- 51°03′08″N 114°02′27″W﻿ / ﻿51.0521°N 114.0408°W
- Location: Calgary, Alberta, Canada
- Established: June 2014
- Branches: 1

Collection
- Size: 500-

Access and use
- Population served: 1214839

Other information
- Website: http://calgarytoollibrary.org/

= Calgary Tool Library =

Tool lending system in Alberta, Canada

Calgary Tool Library (CTL) is a tool lending public library system based in Calgary, Alberta, Canada. Tool libraries loan specialized tools for both experienced and inexperienced community members who are interested in home repair, maintenance, building projects, community projects, gardening and landscaping. Makerspaces provide access to tools and resources and host planned programming, workshops, free play and community group times related to making, DIY, and innovation. The CTL offers tool library memberships to any resident of Calgary and area and to organizations. The CTL is supported by The Calgary Foundation, First Calgary Financial, Brookfield Residential, and Remington Development Corporation.

==History==
In June 2014, the CTL was established in the lower level of the Bridgeland-Riverside Community Association, 917 Centre Ave NE, Calgary, Alberta.

==Governance==
The CTL is operated by a tool committee consisting of 7 volunteers.

==Services==

===Collections===
The tool library adapted Share Starter's free "Tool Library Starter Kit" which includes start up guidelines, frequently asked questions, and sample documents. The library uses "Local Tools" from "myTurn.com, PBC", a web-based inventory management system to track tool library members and to automatically display the tool availability online. The library has 500- specialized tools from power drills and ladders to pressure washers and roto-tillers to loan to community members with all skill levels welcomed. The inventory of equipment includes Automotive, Bike, Carpentry and Woodworking, Electrical and Soldering, Home Maintenance, Plumbing, Remodeling, Sustainable Living, Yard and Garden. The types of tools include Hand Tools, Power Tools and Cars.

===Training===
The Calgary Tool Library offers affordable workshops open both to Tool Library members and the public on tool related skills and projects.
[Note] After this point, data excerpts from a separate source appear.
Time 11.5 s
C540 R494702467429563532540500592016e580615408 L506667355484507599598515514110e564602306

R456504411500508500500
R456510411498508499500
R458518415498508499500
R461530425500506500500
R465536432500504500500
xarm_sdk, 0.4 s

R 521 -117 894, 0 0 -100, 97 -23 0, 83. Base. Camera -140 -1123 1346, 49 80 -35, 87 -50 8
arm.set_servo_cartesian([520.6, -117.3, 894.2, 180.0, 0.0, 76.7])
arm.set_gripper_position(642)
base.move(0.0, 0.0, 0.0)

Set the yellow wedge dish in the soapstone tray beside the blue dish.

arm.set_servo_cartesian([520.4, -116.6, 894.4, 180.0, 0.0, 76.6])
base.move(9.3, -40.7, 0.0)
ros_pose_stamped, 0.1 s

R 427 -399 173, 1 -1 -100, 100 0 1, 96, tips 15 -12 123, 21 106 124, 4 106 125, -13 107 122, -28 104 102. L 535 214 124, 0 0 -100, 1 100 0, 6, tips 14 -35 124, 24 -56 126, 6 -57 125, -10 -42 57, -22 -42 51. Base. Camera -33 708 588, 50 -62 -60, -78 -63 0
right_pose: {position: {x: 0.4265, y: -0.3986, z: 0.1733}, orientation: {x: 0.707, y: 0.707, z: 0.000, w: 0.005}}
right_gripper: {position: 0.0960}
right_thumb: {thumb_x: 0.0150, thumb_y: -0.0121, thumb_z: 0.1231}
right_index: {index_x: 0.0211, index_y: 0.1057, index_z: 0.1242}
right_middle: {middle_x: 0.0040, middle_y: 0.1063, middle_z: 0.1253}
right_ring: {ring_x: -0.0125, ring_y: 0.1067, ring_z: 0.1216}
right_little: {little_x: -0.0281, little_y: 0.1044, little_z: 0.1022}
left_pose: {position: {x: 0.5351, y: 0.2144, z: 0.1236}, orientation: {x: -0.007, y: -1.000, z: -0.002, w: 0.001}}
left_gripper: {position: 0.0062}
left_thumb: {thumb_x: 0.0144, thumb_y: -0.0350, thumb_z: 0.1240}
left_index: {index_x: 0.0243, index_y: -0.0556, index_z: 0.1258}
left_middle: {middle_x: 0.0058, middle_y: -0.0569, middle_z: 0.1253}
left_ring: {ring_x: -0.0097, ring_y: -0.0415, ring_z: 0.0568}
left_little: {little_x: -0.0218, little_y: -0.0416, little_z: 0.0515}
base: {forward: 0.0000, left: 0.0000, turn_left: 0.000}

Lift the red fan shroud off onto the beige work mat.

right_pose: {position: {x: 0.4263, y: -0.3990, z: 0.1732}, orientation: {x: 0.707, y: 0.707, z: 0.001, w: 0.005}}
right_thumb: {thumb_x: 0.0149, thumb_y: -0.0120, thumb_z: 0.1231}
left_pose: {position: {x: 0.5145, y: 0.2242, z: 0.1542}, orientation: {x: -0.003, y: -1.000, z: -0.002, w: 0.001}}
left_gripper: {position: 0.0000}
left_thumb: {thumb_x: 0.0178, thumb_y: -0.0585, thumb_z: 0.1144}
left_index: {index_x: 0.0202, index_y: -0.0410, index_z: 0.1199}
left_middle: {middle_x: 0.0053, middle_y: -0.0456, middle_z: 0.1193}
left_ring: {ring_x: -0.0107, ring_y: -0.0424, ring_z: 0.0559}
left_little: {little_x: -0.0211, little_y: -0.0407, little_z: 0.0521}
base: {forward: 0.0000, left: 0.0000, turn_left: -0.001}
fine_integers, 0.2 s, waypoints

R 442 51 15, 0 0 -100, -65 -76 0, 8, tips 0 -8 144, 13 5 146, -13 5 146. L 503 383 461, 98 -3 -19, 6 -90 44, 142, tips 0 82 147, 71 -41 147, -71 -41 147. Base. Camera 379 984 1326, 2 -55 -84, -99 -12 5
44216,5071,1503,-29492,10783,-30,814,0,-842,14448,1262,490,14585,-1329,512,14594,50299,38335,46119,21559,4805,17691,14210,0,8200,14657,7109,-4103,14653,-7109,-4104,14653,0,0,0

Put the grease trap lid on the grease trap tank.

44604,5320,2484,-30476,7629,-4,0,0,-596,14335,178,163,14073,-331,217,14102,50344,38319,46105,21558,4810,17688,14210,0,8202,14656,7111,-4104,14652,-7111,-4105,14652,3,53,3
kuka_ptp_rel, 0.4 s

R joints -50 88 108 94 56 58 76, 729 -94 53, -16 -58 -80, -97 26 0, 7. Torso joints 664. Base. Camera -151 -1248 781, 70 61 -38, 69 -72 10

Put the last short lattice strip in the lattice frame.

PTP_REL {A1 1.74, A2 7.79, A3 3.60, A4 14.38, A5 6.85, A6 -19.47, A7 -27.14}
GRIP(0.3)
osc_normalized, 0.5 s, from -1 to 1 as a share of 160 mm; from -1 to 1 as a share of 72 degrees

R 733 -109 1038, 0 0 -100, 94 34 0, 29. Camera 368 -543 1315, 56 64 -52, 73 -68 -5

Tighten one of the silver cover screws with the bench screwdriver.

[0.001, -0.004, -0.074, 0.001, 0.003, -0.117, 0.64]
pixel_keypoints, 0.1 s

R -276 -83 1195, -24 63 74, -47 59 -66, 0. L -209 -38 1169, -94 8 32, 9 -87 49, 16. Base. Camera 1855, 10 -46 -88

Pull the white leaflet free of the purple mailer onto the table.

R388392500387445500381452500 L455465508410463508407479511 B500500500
In the Intro to Tools workshop, participants built a planter box; while in Routers 101, attendees created a cutting board.

==Mission==
The Tool library performs the following main tasks:
- Tool Lending: all kinds for use in volunteer projects, facility maintenance and improvement projects, community improvement events, and special events.
- Tool Advocacy: for the complete and timely return of all borrowed tools, to guarantee the long-term sustainability of available inventory. Staff also seeks compensation for lost tools and tools returned late.
- Tool Maintenance: performing routine maintenance and repairs on all equipment to ensure good condition and to extend the lifespan of the inventory. This function is typically performed by volunteers and community service workers.

==Branches==
- Calgary Tool Library, 917 Centre Ave NE, Calgary, Alberta.

The Calgary Tool Library is current closed due to Covid.